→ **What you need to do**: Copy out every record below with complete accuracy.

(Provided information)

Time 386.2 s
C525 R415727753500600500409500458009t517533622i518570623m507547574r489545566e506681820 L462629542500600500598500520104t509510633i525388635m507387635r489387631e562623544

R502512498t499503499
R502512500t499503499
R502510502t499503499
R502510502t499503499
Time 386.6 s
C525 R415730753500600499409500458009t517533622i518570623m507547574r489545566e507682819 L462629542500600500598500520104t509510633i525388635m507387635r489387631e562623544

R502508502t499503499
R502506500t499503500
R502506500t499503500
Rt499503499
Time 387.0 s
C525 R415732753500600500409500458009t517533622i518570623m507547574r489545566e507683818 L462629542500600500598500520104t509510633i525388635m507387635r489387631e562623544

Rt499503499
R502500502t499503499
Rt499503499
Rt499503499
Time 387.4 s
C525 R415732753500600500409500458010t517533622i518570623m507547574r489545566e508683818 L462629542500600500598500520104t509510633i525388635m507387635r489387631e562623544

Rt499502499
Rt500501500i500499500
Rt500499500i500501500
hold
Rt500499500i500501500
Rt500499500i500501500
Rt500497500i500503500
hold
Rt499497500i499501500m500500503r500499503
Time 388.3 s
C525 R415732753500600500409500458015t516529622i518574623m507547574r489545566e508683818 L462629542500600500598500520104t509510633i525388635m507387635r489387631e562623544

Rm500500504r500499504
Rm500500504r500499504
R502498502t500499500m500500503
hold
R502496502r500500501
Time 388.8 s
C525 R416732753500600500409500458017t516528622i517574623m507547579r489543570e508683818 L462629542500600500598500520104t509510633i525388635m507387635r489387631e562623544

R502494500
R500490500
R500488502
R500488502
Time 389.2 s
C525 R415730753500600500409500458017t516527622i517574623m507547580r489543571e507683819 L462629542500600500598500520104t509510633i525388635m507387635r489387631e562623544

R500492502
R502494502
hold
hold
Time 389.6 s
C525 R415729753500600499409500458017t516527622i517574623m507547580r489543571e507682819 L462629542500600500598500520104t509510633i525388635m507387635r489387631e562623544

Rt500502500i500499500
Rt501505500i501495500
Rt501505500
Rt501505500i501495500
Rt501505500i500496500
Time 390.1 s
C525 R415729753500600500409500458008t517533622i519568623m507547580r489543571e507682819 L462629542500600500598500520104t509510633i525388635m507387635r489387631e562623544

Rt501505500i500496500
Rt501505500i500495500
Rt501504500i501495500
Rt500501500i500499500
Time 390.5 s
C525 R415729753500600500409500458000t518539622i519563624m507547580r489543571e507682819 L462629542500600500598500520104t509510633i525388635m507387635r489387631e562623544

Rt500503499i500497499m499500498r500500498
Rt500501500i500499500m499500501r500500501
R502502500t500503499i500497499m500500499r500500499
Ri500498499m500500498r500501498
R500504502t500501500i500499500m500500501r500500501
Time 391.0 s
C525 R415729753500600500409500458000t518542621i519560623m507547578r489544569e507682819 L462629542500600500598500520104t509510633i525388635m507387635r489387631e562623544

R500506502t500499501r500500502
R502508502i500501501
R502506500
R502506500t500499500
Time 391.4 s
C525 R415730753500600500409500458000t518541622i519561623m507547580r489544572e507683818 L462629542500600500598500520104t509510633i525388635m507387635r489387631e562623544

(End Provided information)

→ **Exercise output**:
Time 386.2 s
C525 R415727753500600500409500458009t517533622i518570623m507547574r489545566e506681820 L462629542500600500598500520104t509510633i525388635m507387635r489387631e562623544

R502512498t499503499
R502512500t499503499
R502510502t499503499
R502510502t499503499
Time 386.6 s
C525 R415730753500600499409500458009t517533622i518570623m507547574r489545566e507682819 L462629542500600500598500520104t509510633i525388635m507387635r489387631e562623544

R502508502t499503499
R502506500t499503500
R502506500t499503500
Rt499503499
Time 387.0 s
C525 R415732753500600500409500458009t517533622i518570623m507547574r489545566e507683818 L462629542500600500598500520104t509510633i525388635m507387635r489387631e562623544

Rt499503499
R502500502t499503499
Rt499503499
Rt499503499
Time 387.4 s
C525 R415732753500600500409500458010t517533622i518570623m507547574r489545566e508683818 L462629542500600500598500520104t509510633i525388635m507387635r489387631e562623544

Rt499502499
Rt500501500i500499500
Rt500499500i500501500
hold
Rt500499500i500501500
Rt500499500i500501500
Rt500497500i500503500
hold
Rt499497500i499501500m500500503r500499503
Time 388.3 s
C525 R415732753500600500409500458015t516529622i518574623m507547574r489545566e508683818 L462629542500600500598500520104t509510633i525388635m507387635r489387631e562623544

Rm500500504r500499504
Rm500500504r500499504
R502498502t500499500m500500503
hold
R502496502r500500501
Time 388.8 s
C525 R416732753500600500409500458017t516528622i517574623m507547579r489543570e508683818 L462629542500600500598500520104t509510633i525388635m507387635r489387631e562623544

R502494500
R500490500
R500488502
R500488502
Time 389.2 s
C525 R415730753500600500409500458017t516527622i517574623m507547580r489543571e507683819 L462629542500600500598500520104t509510633i525388635m507387635r489387631e562623544

R500492502
R502494502
hold
hold
Time 389.6 s
C525 R415729753500600499409500458017t516527622i517574623m507547580r489543571e507682819 L462629542500600500598500520104t509510633i525388635m507387635r489387631e562623544

Rt500502500i500499500
Rt501505500i501495500
Rt501505500
Rt501505500i501495500
Rt501505500i500496500
Time 390.1 s
C525 R415729753500600500409500458008t517533622i519568623m507547580r489543571e507682819 L462629542500600500598500520104t509510633i525388635m507387635r489387631e562623544

Rt501505500i500496500
Rt501505500i500495500
Rt501504500i501495500
Rt500501500i500499500
Time 390.5 s
C525 R415729753500600500409500458000t518539622i519563624m507547580r489543571e507682819 L462629542500600500598500520104t509510633i525388635m507387635r489387631e562623544

Rt500503499i500497499m499500498r500500498
Rt500501500i500499500m499500501r500500501
R502502500t500503499i500497499m500500499r500500499
Ri500498499m500500498r500501498
R500504502t500501500i500499500m500500501r500500501
Time 391.0 s
C525 R415729753500600500409500458000t518542621i519560623m507547578r489544569e507682819 L462629542500600500598500520104t509510633i525388635m507387635r489387631e562623544

R500506502t500499501r500500502
R502508502i500501501
R502506500
R502506500t500499500
Time 391.4 s
C525 R415730753500600500409500458000t518541622i519561623m507547580r489544572e507683818 L462629542500600500598500520104t509510633i525388635m507387635r489387631e562623544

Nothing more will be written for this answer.